Notes From the End of the World Read online

Page 7


  “This sucks,” Nick whispers, like it matters if the Shambler hears him.

  We freeze, watching the spastic movements of the boy as he slams the doors with his open hands. He presses his face to the glass, squashing his nose and mouth, smearing blood and snot, and snaps his jaws open and closed as though he might devour us through the window.

  “Looks familiar,” Audrey says.

  “That because he looks like any of us,” Nick replies.

  The surfer-boy’s eyes holds nothing behind them, his expression totally blank. Audrey places her hand on the glass and he lunges at her, his mouth greedily working.

  She drums her fingers, tap, tap, tap, like she’s teasing a fish inside an aquarium. The boy rams his face against the window, desperate to take a bite of her hand, breaking off one of his perfect front teeth in the process.

  “Ew!” Nick and I cry in unison.

  “Don’t tease them. I ain’t proper to tease the dead,” comes a scolding voice from behind us. This time all three of us jump. A wizened old woman wearing a black beanie cap, a woolen plaid wrap and sporting a couple-days growth of stubble on her chin scowls at us for what seems like an eternity. Then she scuttles away, a heavy-looking reusable shopping bag hanging swinging from the end of each arm.
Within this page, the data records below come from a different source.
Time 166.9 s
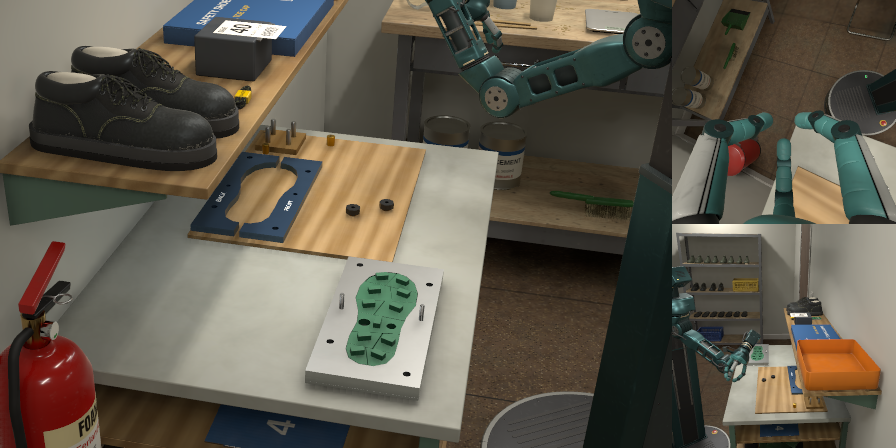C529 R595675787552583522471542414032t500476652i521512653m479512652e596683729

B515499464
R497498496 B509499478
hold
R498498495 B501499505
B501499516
  “Stupid thing,” Audrey says. I’m not sure if she’s referring to the Shambler or the old woman.

  Nick sighs. Backing the shopping cart up, he turns and heads toward the next exit, only a few stores down. He looks troubled and I know what he’s thinking. It’s the same thing I’m thinking.

  That kid could’ve been any of us.

  Exiting the mall, we scan the parking lot for more infected. There’s nobody out there—dead or alive. We double back to the car and Audrey stands watch, holding the bat as Nick and I load our skimpy loot.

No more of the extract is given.